Run an IV regression, where distance is used to instrument schooling.

look at: https://bashtage.github.io/linearmodels/ (two-stage least squares)

from linearmodels.iv import IV2SLS
 
formula = "incomeb ~ [education ~ distance] + unemp + C(gender) + C(ethnicity, Treatment(reference='other'))"
model = IV2SLS.from_formula(formula, df)
result = model.fit()
result
IV-2SLS Estimation Summary
Dep.
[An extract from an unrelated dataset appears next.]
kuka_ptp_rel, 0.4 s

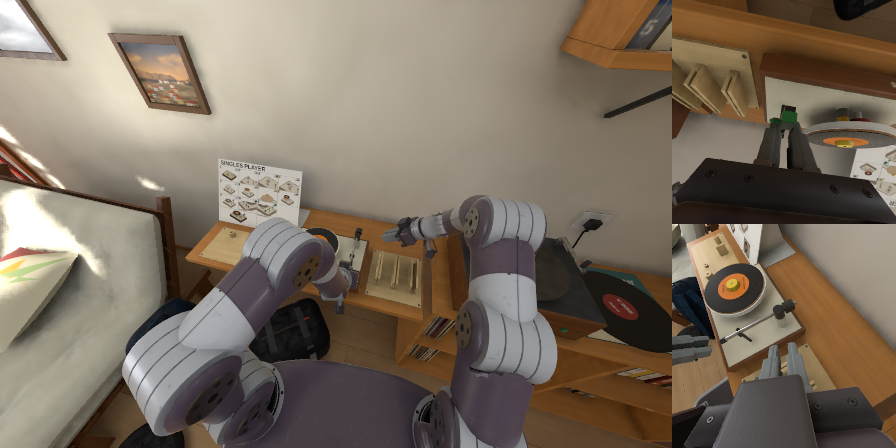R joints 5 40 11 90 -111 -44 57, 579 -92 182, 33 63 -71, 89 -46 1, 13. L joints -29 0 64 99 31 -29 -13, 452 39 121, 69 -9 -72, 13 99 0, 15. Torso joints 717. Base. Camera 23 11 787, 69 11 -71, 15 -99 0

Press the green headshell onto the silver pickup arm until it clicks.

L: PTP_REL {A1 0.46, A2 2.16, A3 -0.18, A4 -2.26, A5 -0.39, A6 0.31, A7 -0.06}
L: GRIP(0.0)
Variable: incomeb R-squared: -0.1339
Estimator: IV-2SLS Adj. R-squared: -0.1351
No. Observations: 4739 F-statistic: 1748.5
Date: Wed, Feb 21 2024 P-value (F-stat) 0.0000
Time: 15:18:14 Distribution: chi2(6)
Cov. Estimator: robust
Parameter Estimates
Parameter Std. Err. T-stat P-value Lower CI Upper CI
unemp -0.0100 0.0025 -3.9704 0.0001 -0.0149 -0.0051
C(gender)[T.female] -1.9566 0.5039 -3.8830 0.0001 -2.9441 -0.9690
C(gender)[T.male] -1.9109 0.5042 -3.7897 0.0002 -2.8991 -0.9226
C(ethnicity, Treatment(reference='other'))[T.afam] -0.0753 0.0259 -2.9005 0.0037 -0.1261 -0.0244
C(ethnicity, Treatment(reference='other'))[T.hispanic] -0.1247 0.0203 -6.1432 0.0000 -0.1645 -0.0849
education 0.1692 0.0358 4.7261 0.0000 0.0990 0.2393


Endogenous: education
Instruments: distance
Robust Covariance (Heteroskedastic)
Debiased: False
id: 0x7f4a17f31190

Comment the results.

The estimate we get for the return on education is three times higher than without the instrument and highly significant.